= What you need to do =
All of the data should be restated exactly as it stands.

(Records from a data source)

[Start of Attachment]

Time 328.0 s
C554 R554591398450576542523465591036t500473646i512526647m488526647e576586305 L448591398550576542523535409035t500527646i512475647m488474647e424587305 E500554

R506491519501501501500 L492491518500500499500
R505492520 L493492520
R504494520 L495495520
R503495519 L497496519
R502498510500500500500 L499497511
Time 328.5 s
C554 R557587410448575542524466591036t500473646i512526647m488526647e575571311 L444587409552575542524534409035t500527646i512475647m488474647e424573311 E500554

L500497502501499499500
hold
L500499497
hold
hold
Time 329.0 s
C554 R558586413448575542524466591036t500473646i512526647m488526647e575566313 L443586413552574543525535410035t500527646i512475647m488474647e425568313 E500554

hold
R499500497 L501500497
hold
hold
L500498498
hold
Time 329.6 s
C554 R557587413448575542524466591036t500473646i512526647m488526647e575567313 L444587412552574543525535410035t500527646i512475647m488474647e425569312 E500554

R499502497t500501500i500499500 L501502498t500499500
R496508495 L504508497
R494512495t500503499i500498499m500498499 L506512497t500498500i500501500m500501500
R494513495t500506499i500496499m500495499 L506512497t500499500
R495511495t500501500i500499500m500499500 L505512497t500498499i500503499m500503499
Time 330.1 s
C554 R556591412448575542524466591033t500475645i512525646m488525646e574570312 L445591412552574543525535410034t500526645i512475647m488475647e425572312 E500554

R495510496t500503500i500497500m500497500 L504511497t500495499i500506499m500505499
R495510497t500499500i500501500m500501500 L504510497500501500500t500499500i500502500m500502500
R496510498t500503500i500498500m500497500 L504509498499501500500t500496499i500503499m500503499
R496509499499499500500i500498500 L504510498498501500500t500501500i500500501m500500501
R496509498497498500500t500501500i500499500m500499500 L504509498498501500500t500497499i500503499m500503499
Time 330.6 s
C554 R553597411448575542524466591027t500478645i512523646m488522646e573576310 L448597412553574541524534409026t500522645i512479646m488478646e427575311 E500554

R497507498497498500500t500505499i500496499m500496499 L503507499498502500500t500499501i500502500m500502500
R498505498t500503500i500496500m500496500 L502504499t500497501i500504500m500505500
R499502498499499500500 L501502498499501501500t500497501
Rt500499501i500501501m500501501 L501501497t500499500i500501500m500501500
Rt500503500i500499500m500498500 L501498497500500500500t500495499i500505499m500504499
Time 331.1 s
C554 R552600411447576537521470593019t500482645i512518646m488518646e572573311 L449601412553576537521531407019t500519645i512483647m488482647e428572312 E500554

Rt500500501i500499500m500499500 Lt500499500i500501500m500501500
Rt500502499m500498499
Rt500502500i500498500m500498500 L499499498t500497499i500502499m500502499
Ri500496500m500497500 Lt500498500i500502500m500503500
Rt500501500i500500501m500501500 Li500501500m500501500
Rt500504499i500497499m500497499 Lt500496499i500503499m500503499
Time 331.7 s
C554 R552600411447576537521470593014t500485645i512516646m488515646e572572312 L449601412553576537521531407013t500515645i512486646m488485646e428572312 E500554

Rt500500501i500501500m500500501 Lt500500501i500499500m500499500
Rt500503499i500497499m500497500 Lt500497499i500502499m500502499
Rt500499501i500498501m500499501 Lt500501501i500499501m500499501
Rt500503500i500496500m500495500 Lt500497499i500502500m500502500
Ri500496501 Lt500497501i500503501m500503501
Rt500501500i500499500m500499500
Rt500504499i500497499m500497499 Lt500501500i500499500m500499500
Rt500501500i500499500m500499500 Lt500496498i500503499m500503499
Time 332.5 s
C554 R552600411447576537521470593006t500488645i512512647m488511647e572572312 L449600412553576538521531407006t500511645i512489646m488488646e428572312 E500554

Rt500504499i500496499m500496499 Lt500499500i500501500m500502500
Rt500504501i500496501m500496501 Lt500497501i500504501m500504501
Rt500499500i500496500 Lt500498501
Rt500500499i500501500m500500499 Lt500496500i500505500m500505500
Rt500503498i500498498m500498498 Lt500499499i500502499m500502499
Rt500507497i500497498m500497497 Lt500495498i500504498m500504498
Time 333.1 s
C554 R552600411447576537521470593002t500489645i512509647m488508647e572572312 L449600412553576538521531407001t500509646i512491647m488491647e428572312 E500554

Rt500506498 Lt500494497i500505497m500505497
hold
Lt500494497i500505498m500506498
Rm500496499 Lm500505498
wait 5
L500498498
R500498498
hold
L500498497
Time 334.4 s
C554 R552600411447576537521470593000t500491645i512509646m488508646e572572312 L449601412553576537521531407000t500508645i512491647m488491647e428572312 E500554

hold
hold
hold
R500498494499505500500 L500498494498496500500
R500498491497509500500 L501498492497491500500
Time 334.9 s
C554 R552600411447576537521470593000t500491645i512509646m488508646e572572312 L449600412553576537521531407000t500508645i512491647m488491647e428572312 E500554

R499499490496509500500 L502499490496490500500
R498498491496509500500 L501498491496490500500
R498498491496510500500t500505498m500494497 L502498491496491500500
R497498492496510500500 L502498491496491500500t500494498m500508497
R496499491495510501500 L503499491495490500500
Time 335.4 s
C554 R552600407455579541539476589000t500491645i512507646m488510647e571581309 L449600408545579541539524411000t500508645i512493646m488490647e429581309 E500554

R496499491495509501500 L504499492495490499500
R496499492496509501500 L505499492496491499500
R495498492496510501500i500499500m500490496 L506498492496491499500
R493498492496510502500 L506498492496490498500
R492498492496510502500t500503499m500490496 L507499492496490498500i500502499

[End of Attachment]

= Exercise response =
Time 328.0 s
C554 R554591398450576542523465591036t500473646i512526647m488526647e576586305 L448591398550576542523535409035t500527646i512475647m488474647e424587305 E500554

R506491519501501501500 L492491518500500499500
R505492520 L493492520
R504494520 L495495520
R503495519 L497496519
R502498510500500500500 L499497511
Time 328.5 s
C554 R557587410448575542524466591036t500473646i512526647m488526647e575571311 L444587409552575542524534409035t500527646i512475647m488474647e424573311 E500554

L500497502501499499500
hold
L500499497
hold
hold
Time 329.0 s
C554 R558586413448575542524466591036t500473646i512526647m488526647e575566313 L443586413552574543525535410035t500527646i512475647m488474647e425568313 E500554

hold
R499500497 L501500497
hold
hold
L500498498
hold
Time 329.6 s
C554 R557587413448575542524466591036t500473646i512526647m488526647e575567313 L444587412552574543525535410035t500527646i512475647m488474647e425569312 E500554

R499502497t500501500i500499500 L501502498t500499500
R496508495 L504508497
R494512495t500503499i500498499m500498499 L506512497t500498500i500501500m500501500
R494513495t500506499i500496499m500495499 L506512497t500499500
R495511495t500501500i500499500m500499500 L505512497t500498499i500503499m500503499
Time 330.1 s
C554 R556591412448575542524466591033t500475645i512525646m488525646e574570312 L445591412552574543525535410034t500526645i512475647m488475647e425572312 E500554

R495510496t500503500i500497500m500497500 L504511497t500495499i500506499m500505499
R495510497t500499500i500501500m500501500 L504510497500501500500t500499500i500502500m500502500
R496510498t500503500i500498500m500497500 L504509498499501500500t500496499i500503499m500503499
R496509499499499500500i500498500 L504510498498501500500t500501500i500500501m500500501
R496509498497498500500t500501500i500499500m500499500 L504509498498501500500t500497499i500503499m500503499
Time 330.6 s
C554 R553597411448575542524466591027t500478645i512523646m488522646e573576310 L448597412553574541524534409026t500522645i512479646m488478646e427575311 E500554

R497507498497498500500t500505499i500496499m500496499 L503507499498502500500t500499501i500502500m500502500
R498505498t500503500i500496500m500496500 L502504499t500497501i500504500m500505500
R499502498499499500500 L501502498499501501500t500497501
Rt500499501i500501501m500501501 L501501497t500499500i500501500m500501500
Rt500503500i500499500m500498500 L501498497500500500500t500495499i500505499m500504499
Time 331.1 s
C554 R552600411447576537521470593019t500482645i512518646m488518646e572573311 L449601412553576537521531407019t500519645i512483647m488482647e428572312 E500554

Rt500500501i500499500m500499500 Lt500499500i500501500m500501500
Rt500502499m500498499
Rt500502500i500498500m500498500 L499499498t500497499i500502499m500502499
Ri500496500m500497500 Lt500498500i500502500m500503500
Rt500501500i500500501m500501500 Li500501500m500501500
Rt500504499i500497499m500497499 Lt500496499i500503499m500503499
Time 331.7 s
C554 R552600411447576537521470593014t500485645i512516646m488515646e572572312 L449601412553576537521531407013t500515645i512486646m488485646e428572312 E500554

Rt500500501i500501500m500500501 Lt500500501i500499500m500499500
Rt500503499i500497499m500497500 Lt500497499i500502499m500502499
Rt500499501i500498501m500499501 Lt500501501i500499501m500499501
Rt500503500i500496500m500495500 Lt500497499i500502500m500502500
Ri500496501 Lt500497501i500503501m500503501
Rt500501500i500499500m500499500
Rt500504499i500497499m500497499 Lt500501500i500499500m500499500
Rt500501500i500499500m500499500 Lt500496498i500503499m500503499
Time 332.5 s
C554 R552600411447576537521470593006t500488645i512512647m488511647e572572312 L449600412553576538521531407006t500511645i512489646m488488646e428572312 E500554

Rt500504499i500496499m500496499 Lt500499500i500501500m500502500
Rt500504501i500496501m500496501 Lt500497501i500504501m500504501
Rt500499500i500496500 Lt500498501
Rt500500499i500501500m500500499 Lt500496500i500505500m500505500
Rt500503498i500498498m500498498 Lt500499499i500502499m500502499
Rt500507497i500497498m500497497 Lt500495498i500504498m500504498
Time 333.1 s
C554 R552600411447576537521470593002t500489645i512509647m488508647e572572312 L449600412553576538521531407001t500509646i512491647m488491647e428572312 E500554

Rt500506498 Lt500494497i500505497m500505497
hold
Lt500494497i500505498m500506498
Rm500496499 Lm500505498
wait 5
L500498498
R500498498
hold
L500498497
Time 334.4 s
C554 R552600411447576537521470593000t500491645i512509646m488508646e572572312 L449601412553576537521531407000t500508645i512491647m488491647e428572312 E500554

hold
hold
hold
R500498494499505500500 L500498494498496500500
R500498491497509500500 L501498492497491500500
Time 334.9 s
C554 R552600411447576537521470593000t500491645i512509646m488508646e572572312 L449600412553576537521531407000t500508645i512491647m488491647e428572312 E500554

R499499490496509500500 L502499490496490500500
R498498491496509500500 L501498491496490500500
R498498491496510500500t500505498m500494497 L502498491496491500500
R497498492496510500500 L502498491496491500500t500494498m500508497
R496499491495510501500 L503499491495490500500
Time 335.4 s
C554 R552600407455579541539476589000t500491645i512507646m488510647e571581309 L449600408545579541539524411000t500508645i512493646m488490647e429581309 E500554

R496499491495509501500 L504499492495490499500
R496499492496509501500 L505499492496491499500
R495498492496510501500i500499500m500490496 L506498492496491499500
R493498492496510502500 L506498492496490498500
R492498492496510502500t500503499m500490496 L507499492496490498500i500502499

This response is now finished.